Figure 3 shows the original susceptibility images (ie, before registration) acquired in 3 representative neonates with different PMAs at MRI (40.3, 44.4, and 47.4 weeks). In individual neonates, the DGM nuclei were not clearly distinguishable from the surrounding WM on all susceptibility and R2* maps, being the primary difference from typical susceptibility maps obtained in the adult brain. There was also indistinct contrast between the CGM and WM on the conventional susceptibility maps; however, positive susceptibility maps revealed increased CGM-WM contrast. Additionally, high signal intensities were found in the cerebral veins on the positive susceptibility maps. On the other hand, the averaged susceptibility templates demonstrated common contrast across all neonates while suppressing individual variations (eg, pial and cortical vein signals), as shown in Fig 4. The negative susceptibility maps revealed high signal intensities in areas of WM linked to early myelination, such as the posterior limb of the internal capsule, corpus callosum, and corticospinal tracts, which were best visualized on the axial, sagittal, and coronal planes, respectively. However, most other WM regions potentially unmyelinated showed slightly lower diamagnetism than the CGM. Interestingly, the positive susceptibility maps indicated low paramagnetism in both the aforementioned myelinated WM regions as well as unmyelinated WM regions at birth, such as the corona radiata, optic radiation, and external capsule. The thalamus, brainstem, and cerebellum exhibited elevated signal intensities on the negative susceptibility maps. The thalamus also showed high signals on the positive susceptibility maps. In addition, the primary sensorimotor cortex demonstrated high signals on both the positive and negative susceptibility maps.

FIG 3.
FIG 3.

Original susceptibility (in parts per billion) and R2* (in hertz) maps before registration, acquired in 3 neonates with different PMAs at MRI of 40.3 (A), 44.4 (B), and 47.4 (C) weeks. χ, χ+, and χ– denote conventional, positive, and negative susceptibilities. High paramagnetism was found in the veins on the conventional susceptibility and positive susceptibility maps. Positive susceptibility maps also show increased contrast between CGM and WM compared with conventional susceptibility maps.

FIG 4.
FIG 4.

Templates of T2-weighted anatomic images (A) and conventional (B), positive (C), and negative (D) susceptibility maps (in parts per billion), and R2* maps (in hertz, E) in the axial (3 different levels), sagittal, and coronal planes. Averaged susceptibility maps revealed substantial contrasts in several regions that were invisible on the maps from individual neonates. These regions included the thalamus, brainstem, sensorimotor cortex, and WM fiber tracts, such as the corona radiata, optic radiation, external capsule, posterior limb of the internal capsule, corpus callosum, and corticospinal tract. T2-w indicates T2-weighted.

Quantitative Analysis

All regional mean susceptibilities and R2* are summarized in Table 2, and pair-wise comparisons within each ROI group are illustrated in Fig 5. While there were no significant differences in conventional susceptibility among the CGM, WM, and DGM, the CGM and DGM showed significantly higher mean positive susceptibility and significantly lower mean negative susceptibility compared with the WM (P < .0001).

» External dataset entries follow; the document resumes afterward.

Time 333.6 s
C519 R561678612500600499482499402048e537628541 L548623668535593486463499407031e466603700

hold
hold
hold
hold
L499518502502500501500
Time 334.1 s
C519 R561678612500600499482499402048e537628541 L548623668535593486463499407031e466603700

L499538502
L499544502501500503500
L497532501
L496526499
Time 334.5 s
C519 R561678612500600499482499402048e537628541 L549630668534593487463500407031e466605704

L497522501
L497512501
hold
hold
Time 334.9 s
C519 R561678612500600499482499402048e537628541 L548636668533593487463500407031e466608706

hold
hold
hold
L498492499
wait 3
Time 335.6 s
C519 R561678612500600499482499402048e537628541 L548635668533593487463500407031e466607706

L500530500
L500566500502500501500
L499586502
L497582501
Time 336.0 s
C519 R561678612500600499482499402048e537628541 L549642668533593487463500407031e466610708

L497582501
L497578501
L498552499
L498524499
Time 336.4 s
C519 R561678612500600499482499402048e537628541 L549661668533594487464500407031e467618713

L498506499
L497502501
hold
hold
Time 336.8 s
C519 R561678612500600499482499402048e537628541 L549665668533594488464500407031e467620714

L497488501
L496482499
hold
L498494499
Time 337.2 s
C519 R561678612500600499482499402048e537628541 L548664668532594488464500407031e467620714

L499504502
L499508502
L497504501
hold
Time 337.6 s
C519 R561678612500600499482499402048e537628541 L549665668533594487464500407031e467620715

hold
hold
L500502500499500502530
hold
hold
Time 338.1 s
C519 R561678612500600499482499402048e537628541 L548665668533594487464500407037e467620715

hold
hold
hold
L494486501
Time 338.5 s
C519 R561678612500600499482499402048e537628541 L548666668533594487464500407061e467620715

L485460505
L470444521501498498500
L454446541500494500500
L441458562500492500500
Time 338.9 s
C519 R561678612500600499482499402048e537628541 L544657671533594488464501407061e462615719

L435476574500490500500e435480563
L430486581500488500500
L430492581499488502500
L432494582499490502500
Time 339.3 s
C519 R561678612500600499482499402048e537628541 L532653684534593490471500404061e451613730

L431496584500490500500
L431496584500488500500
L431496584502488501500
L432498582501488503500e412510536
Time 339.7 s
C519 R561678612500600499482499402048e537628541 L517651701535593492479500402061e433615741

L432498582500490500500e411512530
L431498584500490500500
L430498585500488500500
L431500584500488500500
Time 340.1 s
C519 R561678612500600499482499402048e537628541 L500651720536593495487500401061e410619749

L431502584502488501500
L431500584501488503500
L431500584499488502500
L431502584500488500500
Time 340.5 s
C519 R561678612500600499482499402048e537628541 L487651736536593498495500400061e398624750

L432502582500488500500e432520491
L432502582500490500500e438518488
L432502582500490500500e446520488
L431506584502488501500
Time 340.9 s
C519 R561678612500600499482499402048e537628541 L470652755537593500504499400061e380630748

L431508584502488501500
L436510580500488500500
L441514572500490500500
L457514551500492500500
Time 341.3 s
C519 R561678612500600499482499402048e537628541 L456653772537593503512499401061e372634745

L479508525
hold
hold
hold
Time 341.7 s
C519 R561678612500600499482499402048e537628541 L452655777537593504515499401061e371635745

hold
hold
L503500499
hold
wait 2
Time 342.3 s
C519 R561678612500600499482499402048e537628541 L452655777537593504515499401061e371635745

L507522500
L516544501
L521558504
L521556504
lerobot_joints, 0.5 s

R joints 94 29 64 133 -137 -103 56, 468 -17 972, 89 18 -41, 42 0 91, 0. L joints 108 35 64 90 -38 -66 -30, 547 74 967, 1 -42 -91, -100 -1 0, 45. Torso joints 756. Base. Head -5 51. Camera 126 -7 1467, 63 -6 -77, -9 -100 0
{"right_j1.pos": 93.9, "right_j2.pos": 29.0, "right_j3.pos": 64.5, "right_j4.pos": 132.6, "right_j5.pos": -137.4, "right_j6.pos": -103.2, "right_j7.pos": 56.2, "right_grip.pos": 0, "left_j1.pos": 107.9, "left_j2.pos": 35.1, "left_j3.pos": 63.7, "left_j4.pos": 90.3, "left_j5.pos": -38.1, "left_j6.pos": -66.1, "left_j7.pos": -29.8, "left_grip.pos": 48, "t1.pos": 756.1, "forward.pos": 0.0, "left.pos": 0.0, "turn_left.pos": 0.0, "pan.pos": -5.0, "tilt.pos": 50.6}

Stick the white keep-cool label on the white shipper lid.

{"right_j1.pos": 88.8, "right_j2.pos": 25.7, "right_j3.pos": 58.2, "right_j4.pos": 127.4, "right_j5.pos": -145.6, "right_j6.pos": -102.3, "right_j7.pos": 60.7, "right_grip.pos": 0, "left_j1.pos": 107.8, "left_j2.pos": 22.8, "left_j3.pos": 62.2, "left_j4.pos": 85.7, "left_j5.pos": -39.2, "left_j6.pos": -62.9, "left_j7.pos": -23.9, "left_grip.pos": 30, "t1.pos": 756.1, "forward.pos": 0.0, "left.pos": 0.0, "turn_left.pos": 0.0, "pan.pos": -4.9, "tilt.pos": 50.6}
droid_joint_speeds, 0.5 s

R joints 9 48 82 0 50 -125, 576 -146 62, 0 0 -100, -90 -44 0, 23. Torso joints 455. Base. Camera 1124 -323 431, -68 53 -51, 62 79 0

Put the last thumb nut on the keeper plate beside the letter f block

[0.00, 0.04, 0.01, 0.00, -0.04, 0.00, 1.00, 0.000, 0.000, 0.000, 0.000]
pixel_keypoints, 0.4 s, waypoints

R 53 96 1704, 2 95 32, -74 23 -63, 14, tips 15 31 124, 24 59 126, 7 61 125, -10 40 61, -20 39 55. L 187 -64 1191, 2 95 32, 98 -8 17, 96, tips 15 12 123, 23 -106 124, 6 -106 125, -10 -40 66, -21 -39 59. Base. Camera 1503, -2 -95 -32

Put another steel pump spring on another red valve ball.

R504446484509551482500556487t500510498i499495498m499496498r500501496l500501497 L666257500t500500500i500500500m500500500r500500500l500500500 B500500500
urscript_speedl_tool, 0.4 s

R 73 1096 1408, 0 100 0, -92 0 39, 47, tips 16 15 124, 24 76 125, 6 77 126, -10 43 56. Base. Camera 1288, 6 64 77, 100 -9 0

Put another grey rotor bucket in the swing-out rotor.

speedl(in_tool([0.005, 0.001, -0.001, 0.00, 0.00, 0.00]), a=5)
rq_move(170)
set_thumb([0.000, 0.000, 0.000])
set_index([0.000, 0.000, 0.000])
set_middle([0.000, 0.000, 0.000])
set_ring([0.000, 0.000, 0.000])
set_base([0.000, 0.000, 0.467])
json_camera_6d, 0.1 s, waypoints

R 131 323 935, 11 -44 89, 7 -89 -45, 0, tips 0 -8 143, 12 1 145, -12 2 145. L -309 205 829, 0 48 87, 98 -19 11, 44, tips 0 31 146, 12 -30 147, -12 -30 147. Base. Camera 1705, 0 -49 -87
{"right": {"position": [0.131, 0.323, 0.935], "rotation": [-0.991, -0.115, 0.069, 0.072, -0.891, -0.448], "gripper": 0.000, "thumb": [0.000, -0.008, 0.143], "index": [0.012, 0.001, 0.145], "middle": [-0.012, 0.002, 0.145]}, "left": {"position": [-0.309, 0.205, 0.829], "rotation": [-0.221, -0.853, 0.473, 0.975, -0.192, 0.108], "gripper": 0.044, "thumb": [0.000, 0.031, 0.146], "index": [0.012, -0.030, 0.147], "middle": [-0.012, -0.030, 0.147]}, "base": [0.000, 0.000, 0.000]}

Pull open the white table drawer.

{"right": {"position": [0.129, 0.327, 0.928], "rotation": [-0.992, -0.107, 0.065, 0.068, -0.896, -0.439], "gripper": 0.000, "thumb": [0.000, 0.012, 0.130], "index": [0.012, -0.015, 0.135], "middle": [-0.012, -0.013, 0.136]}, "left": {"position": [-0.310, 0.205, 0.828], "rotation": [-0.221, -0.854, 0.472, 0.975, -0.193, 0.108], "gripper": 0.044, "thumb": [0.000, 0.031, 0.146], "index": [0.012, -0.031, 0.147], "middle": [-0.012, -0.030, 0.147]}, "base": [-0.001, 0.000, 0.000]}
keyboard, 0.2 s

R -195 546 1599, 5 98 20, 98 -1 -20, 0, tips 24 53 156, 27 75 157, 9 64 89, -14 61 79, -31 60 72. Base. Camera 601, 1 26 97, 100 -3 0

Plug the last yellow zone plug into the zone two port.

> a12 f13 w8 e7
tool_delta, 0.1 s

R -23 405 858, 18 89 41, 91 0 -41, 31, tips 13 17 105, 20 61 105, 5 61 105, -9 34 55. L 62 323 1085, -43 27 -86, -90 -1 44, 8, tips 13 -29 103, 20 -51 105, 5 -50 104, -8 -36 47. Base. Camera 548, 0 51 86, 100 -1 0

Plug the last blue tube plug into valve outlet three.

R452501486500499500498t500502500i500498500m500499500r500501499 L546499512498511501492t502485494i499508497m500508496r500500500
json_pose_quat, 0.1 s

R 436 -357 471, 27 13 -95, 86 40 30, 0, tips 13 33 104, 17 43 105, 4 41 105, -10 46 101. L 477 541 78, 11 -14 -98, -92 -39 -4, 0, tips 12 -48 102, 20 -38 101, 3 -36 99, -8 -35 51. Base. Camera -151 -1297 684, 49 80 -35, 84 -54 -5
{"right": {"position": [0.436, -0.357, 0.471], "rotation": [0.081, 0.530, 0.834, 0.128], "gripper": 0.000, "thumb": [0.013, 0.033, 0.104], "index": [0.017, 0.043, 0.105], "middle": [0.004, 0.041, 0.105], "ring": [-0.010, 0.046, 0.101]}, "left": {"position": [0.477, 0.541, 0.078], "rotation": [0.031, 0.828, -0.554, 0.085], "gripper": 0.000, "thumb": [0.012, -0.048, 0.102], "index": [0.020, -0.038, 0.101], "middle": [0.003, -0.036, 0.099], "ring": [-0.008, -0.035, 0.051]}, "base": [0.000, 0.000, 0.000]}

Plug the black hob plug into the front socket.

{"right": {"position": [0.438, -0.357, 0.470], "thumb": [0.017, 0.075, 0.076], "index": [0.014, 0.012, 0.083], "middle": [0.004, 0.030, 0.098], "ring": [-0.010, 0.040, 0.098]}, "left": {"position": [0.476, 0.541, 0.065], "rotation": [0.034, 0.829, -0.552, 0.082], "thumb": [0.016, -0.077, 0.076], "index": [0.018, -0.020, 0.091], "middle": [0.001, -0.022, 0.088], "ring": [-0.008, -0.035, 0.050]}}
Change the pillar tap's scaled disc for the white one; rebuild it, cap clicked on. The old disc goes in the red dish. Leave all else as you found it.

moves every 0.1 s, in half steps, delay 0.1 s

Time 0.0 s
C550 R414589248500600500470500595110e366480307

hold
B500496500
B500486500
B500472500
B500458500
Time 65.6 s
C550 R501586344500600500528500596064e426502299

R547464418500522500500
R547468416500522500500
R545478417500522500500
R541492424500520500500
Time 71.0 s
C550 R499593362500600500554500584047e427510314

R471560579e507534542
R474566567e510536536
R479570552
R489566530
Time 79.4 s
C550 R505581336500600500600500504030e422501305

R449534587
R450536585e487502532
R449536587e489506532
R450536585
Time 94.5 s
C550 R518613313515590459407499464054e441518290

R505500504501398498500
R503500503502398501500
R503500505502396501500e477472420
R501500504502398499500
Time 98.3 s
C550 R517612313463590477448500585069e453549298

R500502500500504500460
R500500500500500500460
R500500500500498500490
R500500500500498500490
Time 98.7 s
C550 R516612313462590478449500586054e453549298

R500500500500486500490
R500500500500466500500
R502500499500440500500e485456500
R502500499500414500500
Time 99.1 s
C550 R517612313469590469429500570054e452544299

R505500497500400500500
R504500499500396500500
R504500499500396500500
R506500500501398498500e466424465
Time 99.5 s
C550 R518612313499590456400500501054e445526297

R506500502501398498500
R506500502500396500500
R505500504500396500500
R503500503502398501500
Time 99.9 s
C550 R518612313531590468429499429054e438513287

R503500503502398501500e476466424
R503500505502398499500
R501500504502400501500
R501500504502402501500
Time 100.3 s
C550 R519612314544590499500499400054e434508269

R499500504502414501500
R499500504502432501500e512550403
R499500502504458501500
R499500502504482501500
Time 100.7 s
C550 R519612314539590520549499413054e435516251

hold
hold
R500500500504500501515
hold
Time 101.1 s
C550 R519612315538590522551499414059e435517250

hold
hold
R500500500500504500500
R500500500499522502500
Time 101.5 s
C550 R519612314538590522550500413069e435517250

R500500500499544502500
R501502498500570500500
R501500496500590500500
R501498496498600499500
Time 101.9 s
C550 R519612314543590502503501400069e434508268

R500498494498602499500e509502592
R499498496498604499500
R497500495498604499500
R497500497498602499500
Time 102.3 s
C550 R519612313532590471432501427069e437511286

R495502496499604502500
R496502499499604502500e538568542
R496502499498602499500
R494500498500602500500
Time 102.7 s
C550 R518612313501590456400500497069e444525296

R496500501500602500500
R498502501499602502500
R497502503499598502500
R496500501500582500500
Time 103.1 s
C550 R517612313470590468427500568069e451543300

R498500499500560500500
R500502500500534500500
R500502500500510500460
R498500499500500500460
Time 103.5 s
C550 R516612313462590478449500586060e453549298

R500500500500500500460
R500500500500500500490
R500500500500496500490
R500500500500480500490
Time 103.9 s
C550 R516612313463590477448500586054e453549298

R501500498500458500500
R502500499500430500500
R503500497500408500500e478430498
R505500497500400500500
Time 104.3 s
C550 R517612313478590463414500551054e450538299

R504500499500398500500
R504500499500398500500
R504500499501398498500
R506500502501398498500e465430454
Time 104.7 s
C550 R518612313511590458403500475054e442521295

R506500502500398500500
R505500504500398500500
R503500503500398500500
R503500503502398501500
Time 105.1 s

Of note, despite the higher diamagnetic signals in the potentially myelinated WM regions, the overall WM showed significantly higher mean negative susceptibility than the CGM and DGM. Among the DGM subregions, the thalamus showed significantly lower mean negative susceptibilities than the other subregions (P < .0001). Among the 4 brain lobes, the occipital lobe showed significantly higher mean positive susceptibility and significantly lower mean negative susceptibility than the frontal lobe (P < .0001). Table 3 contains the results of linear regression between the regional mean susceptibility (or R2*) and PMA in only those ROIs showing significant associations. The Online Supplemental Data show the distributions of mean susceptibilities and mean R2* across PMA in these ROIs. While there was no significant association of conventional susceptibility with PMA, there were significant associations of positive and negative susceptibilities with PMA: the putamen (χ+, χ–) and globus pallidus (χ+). Among all these ROIs, the globus pallidus showed the highest rate of temporal change (0.527 parts per billion/week).

FIG 5.
FIG 5.

Comparison of mean susceptibilities and R2* between ROIs within each ROI group. Each asterisk indicates a significant difference (P < .0008). † indicates significant differences between all possible pairs within the ROI group except for the comparison between the caudate nucleus and putamen (P < .0008). ‡ indicates significant differences between all possible pairs within the ROI group except for the comparison between the frontal and parietal lobes (P < .0008). Open circles represent outliers, defined as data points that are beyond 1.5 times the interquartile range, larger above the third quartile or below the first quartile. ppb indicates parts per billion.

View this table:
Table 2:

Means of regional mean magnetic susceptibilitiesa (in parts per billion) and R2* (in hertz) in each ROI

View this table:
Table 3:

Parameters of linear regression between the measurement (susceptibility or R2*) and PMA in the ROIs showing significant associations (P < .0011)

DISCUSSION

In this study, we measured the magnetic susceptibilities of the normal neonate brain in the first 2 months of life, separating positive and negative susceptibility sources. On the conventional susceptibility maps, we visually observed lower susceptibilities along most WM fiber tracts. However, when decomposed into the positive and negative susceptibilities, the magnetic susceptibility exhibited different patterns in the WM. While negative susceptibility maps demonstrated high diamagnetism only in the myelinated WM tracts, positive susceptibility maps demonstrated low paramagnetism in both myelinated and unmyelinated WM regions. Negative susceptibility maps also depicted high diamagnetism in other regions associated with early myelination, including the thalamus and brainstem. In the quantitative analysis, we confirmed that the mean positive susceptibility was significantly lower in the WM than in the CGM and DGM. We also found that the mean negative susceptibility was significantly higher in the WM than in the CGM and DGM due to large unmyelinated WM regions with lower diamagnetism. Among the DGM nuclei, the thalamus demonstrated the lowest mean negative susceptibility, and the putamen and global pallidus exhibited mean positive and/or mean negative susceptibility significantly associated with PMA. Among the 4 brain lobes, the occipital lobe showed significantly higher mean positive susceptibility and significantly lower mean negative susceptibility than the frontal lobe.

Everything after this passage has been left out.